Compared with T₃, KB-141 exhibited selective stimulation of MV_O2 and reduction of plasma cholesterol levels relative to HR in cholesterol-fed rats. KB-141 was 27-fold more selective for cholesterol lowering (ED₅₀) vs. tachycardia than T₃ and 9-fold more selective for the MV_O2 response. The greater selectivity of KB-141 for cholesterol lowering vs. effects on MV_O2 suggests that both TRα and -β mediate the latter effect.

We also examined effects of T₃ and KB-141 on hearts isolated from control and treated animals. Rodent ventricles contain TRβ receptors (33, 34) and therefore might respond to a TRβ agonist. However, KB-141 had no effect on contractility or rate of relaxation. Whereas T₃ induced cardiac hypertrophy, this was not observed for KB-141. Therefore modest degrees of metabolic rate increases can be seen without cardiac side effects.

TSH was suppressed by KB-141 in rats and this mirrored cholesterol-lowering. These observations are consistent with TRβ-selective activation being critical for both effects (4).

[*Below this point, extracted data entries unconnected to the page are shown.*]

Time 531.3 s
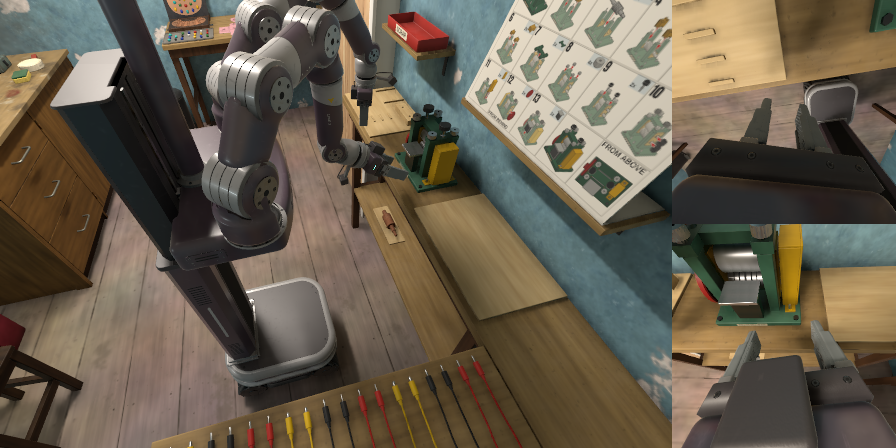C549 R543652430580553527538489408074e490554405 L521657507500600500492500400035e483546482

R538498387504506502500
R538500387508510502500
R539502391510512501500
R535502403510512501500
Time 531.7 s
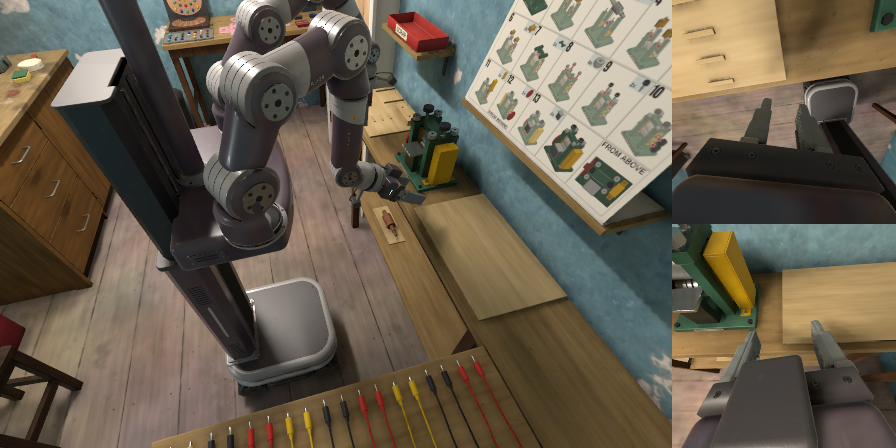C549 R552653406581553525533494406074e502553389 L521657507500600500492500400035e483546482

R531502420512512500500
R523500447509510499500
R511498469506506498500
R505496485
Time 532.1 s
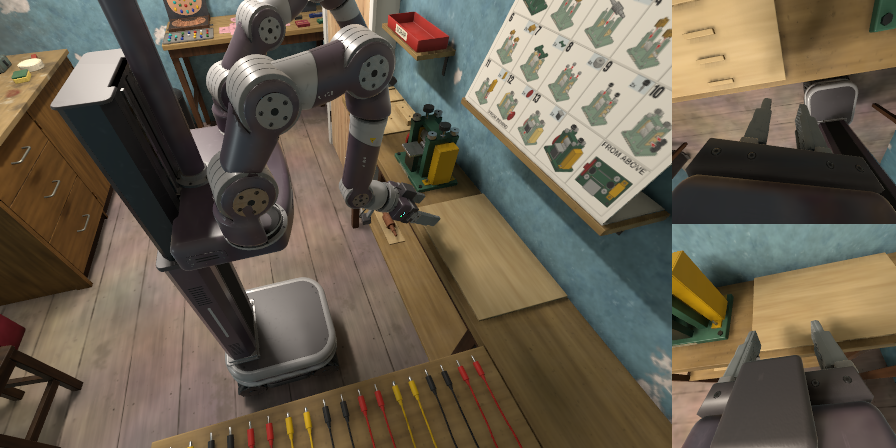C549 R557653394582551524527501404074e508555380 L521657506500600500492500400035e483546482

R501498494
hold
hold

They also imply that in a therapeutic setting, use of a compound like KB-141 would suppress plasma and tissue levels of T₃ and T₄. Whereas the administered ligand in this example would compensate for the endogenous hormones in terms of TRβ stimulation, it may not appreciably activate TRα, which could therefore cause a relative TRα hypothyroidism; future work may address this.

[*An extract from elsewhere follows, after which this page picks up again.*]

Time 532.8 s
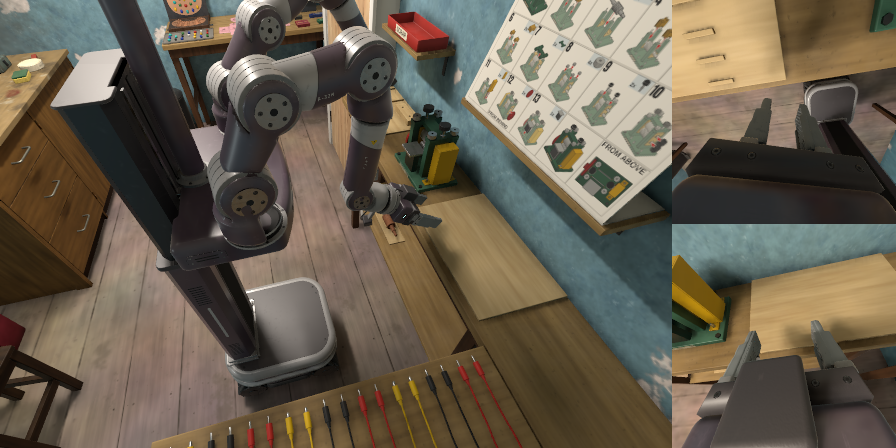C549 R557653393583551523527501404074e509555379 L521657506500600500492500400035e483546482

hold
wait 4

Actions of one compound previously reported to cause selective TR modulation might be explained in part by selective tissue uptake. GC-1 has selective effects on cholesterol vs. HR in rodents but is not as readily taken up by the rat heart relative to the liver as compared with T₃ (14). The thyromimetic, CGS-23425, reduces cholesterol with no thermogenic or HR effects, although the mechanism for this separation is unclear (23). The selectivity for cholesterol lowering vs. tachycardia for SKF-94901 can be partially explained by selective tissue uptake (14, 35). The distribution of KB-141 relative to plasma was equivalent to T₃ in heart, liver, muscle, and adipose tissue. Therefore the selectivity for lowering of cholesterol and MV_O2 is likely due to the TRβ selectivity of KB-141.

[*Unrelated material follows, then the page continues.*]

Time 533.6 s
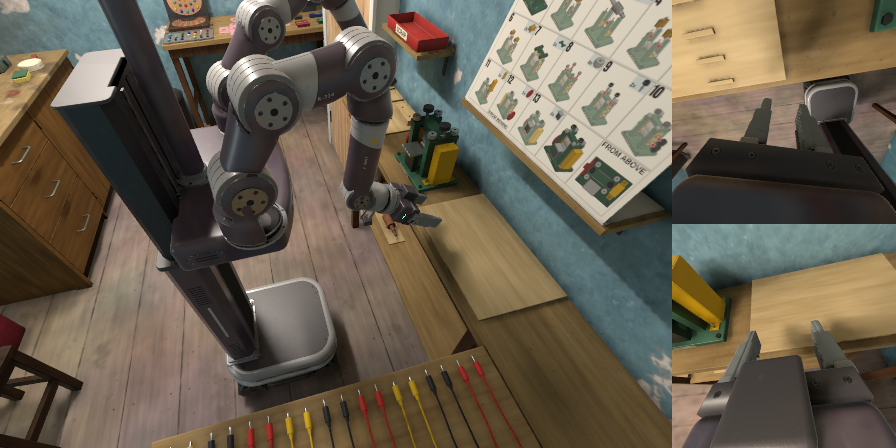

KB-141 was also examined in cynomolgus monkeys that have a lipoprotein profile resembling humans (primarily LDL cholesterol) more closely than rodents. Plasma cholesterol was reduced in a dose-dependent manner by KB-141 with a reduction of ≈35% at the highest dose. No tachycardia was observed, showing selectivity for cholesterol lowering for KB-141, unlike T₃. In the monkeys, KB-141 also lowered Lp(a) levels by 50%. Lp(a) has been suggested previously as a target for nonselective thyroid agonists (6). Thus these atherogenic particles may be regulated by TRβ, and this class of thyromimetics may deserve further exploration as a regulator of Lp(a), for which current therapies have limited efficacy.

Monkeys are also a better model than rodents for examining effects on weight loss, because the animals are not growing. Body weight was significantly reduced by KB-141 by 5% at the 462 nmol/kg per day dose and 7% at the 924 nmol/kg per day dose compared with paired predrug weights, most likely due to increased MV_O2. Muscle loss and frank myopathy can be observed in hyperthyroidism (4), but the KB-141-treated animals appeared healthy and maintained their pretreatment level of food consumption, and body chemistries (electrolytes, renal function indices, blood urea nitrogen, and liver functions) remained normal. Thus, it is unlikely that the weight loss was due to a toxic effect of KB-141. Interestingly, little TRβ mRNA is reported in skeletal muscle in humans (4).

In summary, our results in three species show that a separation between potential beneficial vs. deleterious effects of TR stimulation is possible. These effects include reductions of plasma cholesterol and Lp(a) and weight. It is likely in all three cases that the separation is due to the ability of KB-141 to selectively activate TRβ vs. -α. Thus, selective thyromimetics may offer several types of therapeutic potential and are candidates for further exploration.